The Steward of Gondor: I’m not going to complain too much about what’s not in the film until I’ve seen the EE. But, as for what’s actually in the film, Denethor is the biggest problem. I’ve never really been bothered about the changes made to Faramir (or, as the purist wags refer to him, Filmamir/Farfromthebookamir) in TTT…they heightened his dramatic arc. But I think Denethor kinda gets screwed here, and only in part because of the lack of palantir. John Noble is surprisingly good as the Steward, and does a great job with what he’s been given. But the single worst moment in the movie for me is Gandalf clocking Denethor to take over command of the White City. It’s goofy, it’s slapstick, and it cheapens both characters (Is all of Gondor really just going to stand around and let Gandalf exercise what is now basically a coup?) Similarly, I thought the pyre of Denethor was handled quite well until the last few moments, when Gandalf/Shadowfax kick Denethor to his doom!! That’s completely botched…Gandalf was trying to prevent Denethor’s suicide, but here he acts like the wizard Kevorkian. If the palantir is reintroduced in the EE, some of this is forgiven, but still…those two choices are the only times I was taken out of the film.

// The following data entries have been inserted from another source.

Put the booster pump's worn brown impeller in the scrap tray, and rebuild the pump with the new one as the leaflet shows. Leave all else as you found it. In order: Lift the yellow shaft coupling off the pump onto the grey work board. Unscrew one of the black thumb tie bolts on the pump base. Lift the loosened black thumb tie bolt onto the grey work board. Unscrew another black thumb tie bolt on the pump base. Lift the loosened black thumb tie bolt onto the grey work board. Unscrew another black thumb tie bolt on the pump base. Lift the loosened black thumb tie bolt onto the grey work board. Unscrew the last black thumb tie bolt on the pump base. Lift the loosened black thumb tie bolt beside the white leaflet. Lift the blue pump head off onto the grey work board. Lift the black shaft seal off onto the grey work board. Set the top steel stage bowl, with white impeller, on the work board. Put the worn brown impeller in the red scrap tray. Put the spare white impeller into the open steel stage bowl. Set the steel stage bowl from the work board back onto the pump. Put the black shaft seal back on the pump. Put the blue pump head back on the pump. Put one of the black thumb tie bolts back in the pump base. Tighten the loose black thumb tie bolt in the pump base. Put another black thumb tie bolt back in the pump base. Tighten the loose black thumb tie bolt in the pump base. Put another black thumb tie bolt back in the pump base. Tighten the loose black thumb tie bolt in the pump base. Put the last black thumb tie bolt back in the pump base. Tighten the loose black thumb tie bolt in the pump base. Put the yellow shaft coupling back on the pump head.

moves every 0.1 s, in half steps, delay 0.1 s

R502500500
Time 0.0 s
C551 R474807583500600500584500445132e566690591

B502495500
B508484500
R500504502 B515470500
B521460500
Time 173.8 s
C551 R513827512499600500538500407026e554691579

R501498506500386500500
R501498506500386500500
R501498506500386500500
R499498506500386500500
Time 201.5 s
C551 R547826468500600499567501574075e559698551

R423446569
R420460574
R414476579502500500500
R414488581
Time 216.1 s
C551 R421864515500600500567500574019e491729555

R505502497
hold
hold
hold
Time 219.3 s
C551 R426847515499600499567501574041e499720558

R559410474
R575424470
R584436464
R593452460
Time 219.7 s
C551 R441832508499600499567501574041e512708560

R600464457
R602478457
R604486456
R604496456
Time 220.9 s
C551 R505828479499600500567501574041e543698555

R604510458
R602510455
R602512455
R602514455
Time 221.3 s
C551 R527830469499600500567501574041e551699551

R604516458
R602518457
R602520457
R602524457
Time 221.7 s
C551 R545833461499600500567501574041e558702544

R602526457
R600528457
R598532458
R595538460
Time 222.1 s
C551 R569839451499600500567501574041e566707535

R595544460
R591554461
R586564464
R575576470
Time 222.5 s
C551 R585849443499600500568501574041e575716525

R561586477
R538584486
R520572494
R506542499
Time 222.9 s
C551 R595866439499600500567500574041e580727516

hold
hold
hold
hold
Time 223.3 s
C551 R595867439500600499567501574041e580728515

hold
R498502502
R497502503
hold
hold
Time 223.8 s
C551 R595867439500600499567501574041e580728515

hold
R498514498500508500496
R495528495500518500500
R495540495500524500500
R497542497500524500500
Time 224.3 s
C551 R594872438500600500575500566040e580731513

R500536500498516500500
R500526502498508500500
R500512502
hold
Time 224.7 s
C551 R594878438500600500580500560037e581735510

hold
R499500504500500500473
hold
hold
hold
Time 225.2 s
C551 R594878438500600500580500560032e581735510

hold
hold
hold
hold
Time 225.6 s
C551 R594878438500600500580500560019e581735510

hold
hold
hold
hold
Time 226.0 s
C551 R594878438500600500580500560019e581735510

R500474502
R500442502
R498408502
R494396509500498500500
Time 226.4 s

Miscellany: Not much in this department. I thought the whole Paths/Army of the Dead subplot was a deus ex machina and, as others have noted, Haunted Mansion goofy…but, y’know, that’s also a problem with Tolkien’s book. (I did like Stephen Hunter’s take on ’em here, though.) Very occasionally, one of the minor players came off like community theater (I’m thinking particularly of Shagrat (or is it Gorbag?), the orc who explains that the Shelob-stung Frodo isn’t dead.) As in TTT, we seem to spend a lot of time in Osgiliath, and perhaps some of it is unnecessary given the other cuts. Hugo Weaving has a Father of the Bride simper on his face at the coronation that’s completely un-Elrond-like. Um, yes, Legolas, we are talking about a diversion. Etc. etc.

But let’s not miss Fangorn for the Huorns. Return of the King is an amazing conclusion to a trilogy that’s surpassed all expectations and, I say this without hyperbole, redefined the medium — From the technical breakthrough of Gollum to the seamless intertwining of jaw-dropping FX and character-driven emotion throughout, these films have expanded our vision of the possible and set a new standard for epic filmmaking, one left by the wayside since the days of David Lean. I am eternally thankful to Peter Jackson, Fran Walsh, Phillipa Boyens, Alan Lee, John Howe, Richard Taylor, Barrie Osborne, Andrew Lesnie, and everyone else involved in The Lord of the Rings for making these films as good as they are. When so many eagerly-awaited movies have proven disappointments, perhaps none so glaring as the Star Wars prequels, it’s a beautiful thing that these films came along, surpassed even my extremely high expectations, and restored to me the type of cinematic thrill I once feared I might have grown out of. In sum, Fellowship of the Ring, The Two Towers, and Return of the King — inarguably the best fantasy trilogy in the history of cinema — are a priceless gift not only to filmgoers and fantasy readers but to the memory and words of J.R.R. Tolkien himself, and it is one I will love and cherish until the end of my days.

It’s funny, though. I expected to suffer from some form of fanboy post-partum after seeing The Return of the King. But, in fact, I’m thrilled…I can now go see this movie any time I want to. And then there’s the Extended Edition to look forward to in November, and perhaps, some day in the not-so-distant future, The Hobbit (Being the tale of Bilbo Baggins and the Finding of the Ring of Power) will make the screen. Even after the end of all things, the road goes ever on.